Summer in London gets an unfair amount of good press. The reality: overcrowded parks, overheated tube carriages, queues that stretch around the block at every major attraction, and hotel prices that climb without apology. July and August have their moments, but they are not the months that make people fall in love with the city.
That happens in spring. Specifically, it happens in April and May, when something genuinely changes in the way London feels, and when anyone who's experienced both seasons will tell you the city is operating at something close to its actual best.
The Cherry Blossoms Nobody Talks About Enough
Japan gets all the sakura coverage, but London has a quiet abundance of cherry trees that most visitors simply don't know about. From mid-April through early May, Greenwich Park transforms into something quite extraordinary: the long avenues of cherry trees running through the park turn pink and white, and on a bright afternoon the effect is legitimately breathtaking.

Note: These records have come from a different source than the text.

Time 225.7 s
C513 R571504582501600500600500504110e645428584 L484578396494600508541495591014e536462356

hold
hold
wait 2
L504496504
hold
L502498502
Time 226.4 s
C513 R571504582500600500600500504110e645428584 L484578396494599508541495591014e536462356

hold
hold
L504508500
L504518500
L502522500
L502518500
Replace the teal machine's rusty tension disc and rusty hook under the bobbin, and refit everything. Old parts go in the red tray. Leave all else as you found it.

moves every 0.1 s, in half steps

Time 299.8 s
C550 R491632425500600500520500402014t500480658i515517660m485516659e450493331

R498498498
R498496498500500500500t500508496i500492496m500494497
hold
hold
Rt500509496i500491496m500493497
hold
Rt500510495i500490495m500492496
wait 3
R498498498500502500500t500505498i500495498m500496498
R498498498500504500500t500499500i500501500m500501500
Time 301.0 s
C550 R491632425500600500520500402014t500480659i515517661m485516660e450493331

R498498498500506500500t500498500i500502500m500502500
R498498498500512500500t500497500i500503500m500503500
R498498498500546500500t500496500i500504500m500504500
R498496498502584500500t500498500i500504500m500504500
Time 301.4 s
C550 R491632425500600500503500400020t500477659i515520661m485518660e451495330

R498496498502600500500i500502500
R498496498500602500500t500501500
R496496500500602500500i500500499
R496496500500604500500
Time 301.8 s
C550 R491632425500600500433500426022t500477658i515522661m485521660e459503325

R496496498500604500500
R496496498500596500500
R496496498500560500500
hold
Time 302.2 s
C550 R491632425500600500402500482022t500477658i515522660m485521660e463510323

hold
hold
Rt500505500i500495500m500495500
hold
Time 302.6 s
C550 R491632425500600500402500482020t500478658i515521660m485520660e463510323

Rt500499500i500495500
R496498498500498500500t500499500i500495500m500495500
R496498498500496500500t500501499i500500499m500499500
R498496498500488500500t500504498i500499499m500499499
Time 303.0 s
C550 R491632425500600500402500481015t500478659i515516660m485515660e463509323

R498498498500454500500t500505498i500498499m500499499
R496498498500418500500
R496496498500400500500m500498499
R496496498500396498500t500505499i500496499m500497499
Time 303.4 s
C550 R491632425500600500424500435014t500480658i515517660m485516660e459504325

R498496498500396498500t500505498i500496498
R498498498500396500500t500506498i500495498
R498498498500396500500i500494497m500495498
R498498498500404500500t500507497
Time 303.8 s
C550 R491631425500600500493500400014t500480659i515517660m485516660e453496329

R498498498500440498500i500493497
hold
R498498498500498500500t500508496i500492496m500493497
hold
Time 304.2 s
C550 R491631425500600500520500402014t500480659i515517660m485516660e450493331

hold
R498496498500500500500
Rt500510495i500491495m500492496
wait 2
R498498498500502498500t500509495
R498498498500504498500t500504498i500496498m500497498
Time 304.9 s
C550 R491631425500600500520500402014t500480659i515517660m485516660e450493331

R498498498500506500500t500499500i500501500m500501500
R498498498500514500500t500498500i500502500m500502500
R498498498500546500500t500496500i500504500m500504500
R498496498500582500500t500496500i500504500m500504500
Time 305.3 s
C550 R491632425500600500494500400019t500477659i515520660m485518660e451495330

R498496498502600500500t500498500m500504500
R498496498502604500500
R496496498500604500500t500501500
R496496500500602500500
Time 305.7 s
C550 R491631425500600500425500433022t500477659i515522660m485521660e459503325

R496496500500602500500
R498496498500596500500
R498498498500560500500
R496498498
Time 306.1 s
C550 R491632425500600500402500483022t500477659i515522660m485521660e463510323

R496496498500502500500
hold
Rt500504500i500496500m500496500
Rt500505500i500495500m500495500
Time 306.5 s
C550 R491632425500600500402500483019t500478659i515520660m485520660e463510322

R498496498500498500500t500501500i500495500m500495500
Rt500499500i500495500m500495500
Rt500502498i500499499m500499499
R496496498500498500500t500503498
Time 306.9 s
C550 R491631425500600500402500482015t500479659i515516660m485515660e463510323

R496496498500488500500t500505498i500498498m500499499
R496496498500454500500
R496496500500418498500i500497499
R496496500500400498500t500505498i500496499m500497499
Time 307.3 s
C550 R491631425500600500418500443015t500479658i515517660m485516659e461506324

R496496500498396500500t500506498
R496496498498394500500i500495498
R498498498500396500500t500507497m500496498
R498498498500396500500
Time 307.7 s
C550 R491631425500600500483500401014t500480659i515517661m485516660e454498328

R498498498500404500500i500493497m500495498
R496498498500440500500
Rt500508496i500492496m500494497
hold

St James's Park delivers a more central option, with cherry and ornamental trees coming into bloom within walking distance of Buckingham Palace and Westminster. Kensington Gardens offers another pocket of blossom worth seeking out. None of these require a ticket, a booking, or a queue. You just show up.
The timing varies by a week or two depending on the year, but late April is reliably the sweet spot. Come on a weekday morning if you want photographs without other people in them.
The London Marathon Changes the City for a Day
Every April, approximately 50,000 runners trace a route from Greenwich Park through the City and along the Embankment to the Mall, and for those 26.2 miles, London becomes something different. The crowds line the route three and four deep in places. There are bands at every mile marker, strangers sharing food and encouragement with runners they've never met, and a general atmosphere of collective goodwill that the city doesn't always manage to produce.
You don't need a ticket to watch. Pick a point along the route (Tower Bridge at mile 12 is the most photographed stretch, but the final mile down the Mall is where the emotion runs highest) and just stand there. It's one of the best free spectacles London puts on all year, and it's available to anyone who shows up on the day.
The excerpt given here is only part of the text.